Johnson & Johnson is making its third attempt to resolve tens of thousands of lawsuits alleging its baby powder and other talc products cause cancer, with its subsidiary, Red River Talc, filing for bankruptcy in the U.S. Bankruptcy Court for the Southern District of Texas. This move is part of an $8 billion proposed settlement to end litigation, with J&J denying allegations that its products are contaminated with asbestos and cause ovarian and other cancers.
The company faces lawsuits from over 62,000 claimants, but has secured support from about 83% of current claimants for the proposed bankruptcy plan ¹. J&J’s strategy, known as the “Texas two-step” bankruptcy, involves offloading its talc liability onto a newly created subsidiary that declares Chapter 11, allowing the company to avoid filing for bankruptcy itself.
This approach enables bankruptcy judges to enforce global settlements, permanently halting related lawsuits and forbidding new ones.
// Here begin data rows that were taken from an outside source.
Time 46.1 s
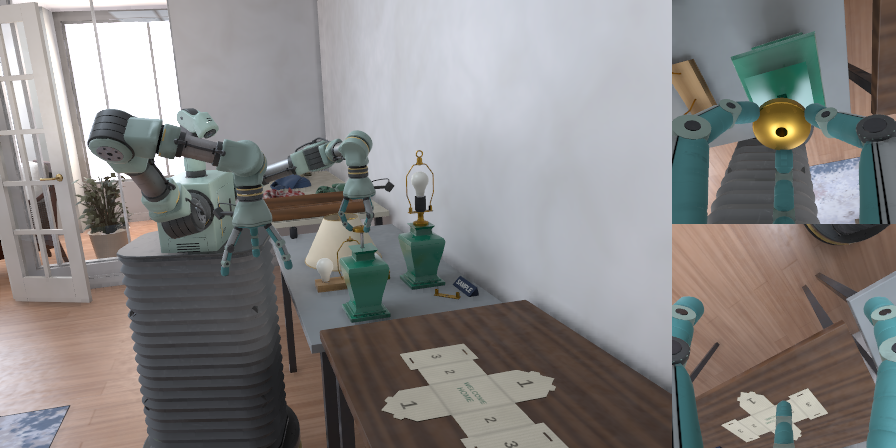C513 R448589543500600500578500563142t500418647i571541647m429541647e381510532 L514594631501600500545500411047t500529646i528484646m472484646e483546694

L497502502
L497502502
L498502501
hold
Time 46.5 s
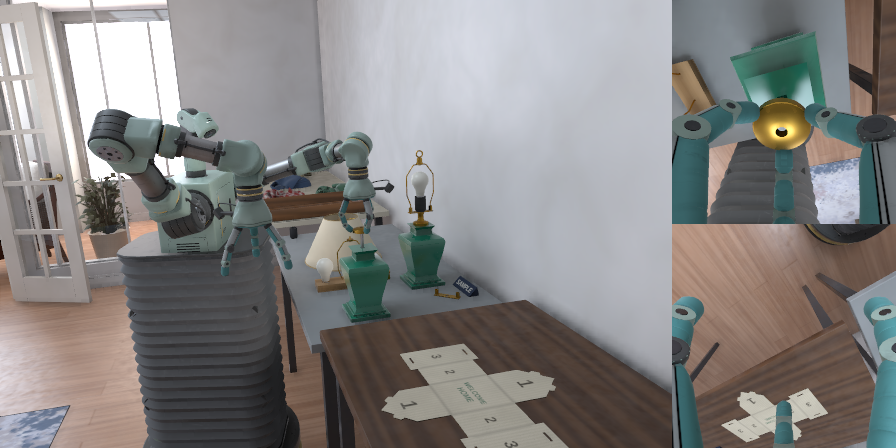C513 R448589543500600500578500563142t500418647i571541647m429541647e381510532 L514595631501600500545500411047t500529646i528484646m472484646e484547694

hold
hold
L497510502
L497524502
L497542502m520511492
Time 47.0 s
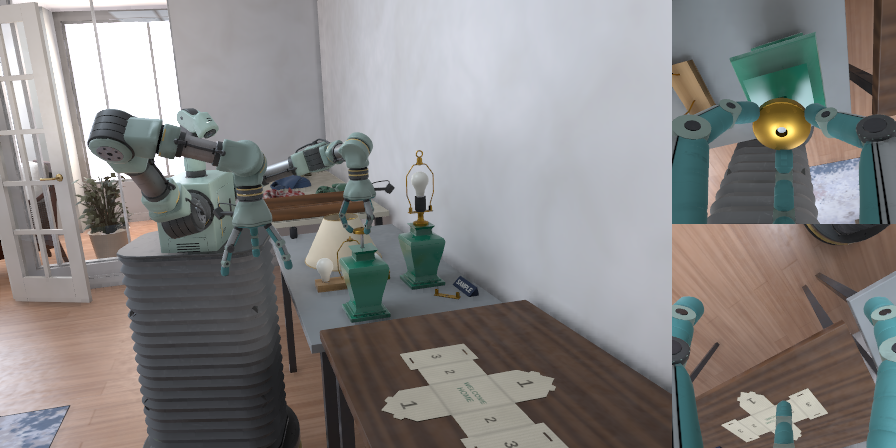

Outside of bankruptcy, J&J would remain exposed to potential multibillion-dollar verdicts. To improve its chances, J&J solicited plaintiff votes ahead of time, securing over 75% support required for a bankruptcy judge to impose the deal.
Notably, J&J’s third attempt focuses solely on ovarian and other gynecological cancer claims, building on previous settlements with state attorneys general and mesothelioma victims. However, the company faces opposition from lawyers and legal hurdles, including a June U.S. Supreme Court decision and proposed federal legislation aimed at preventing financially healthy companies like J&J from benefiting from bankruptcy protection.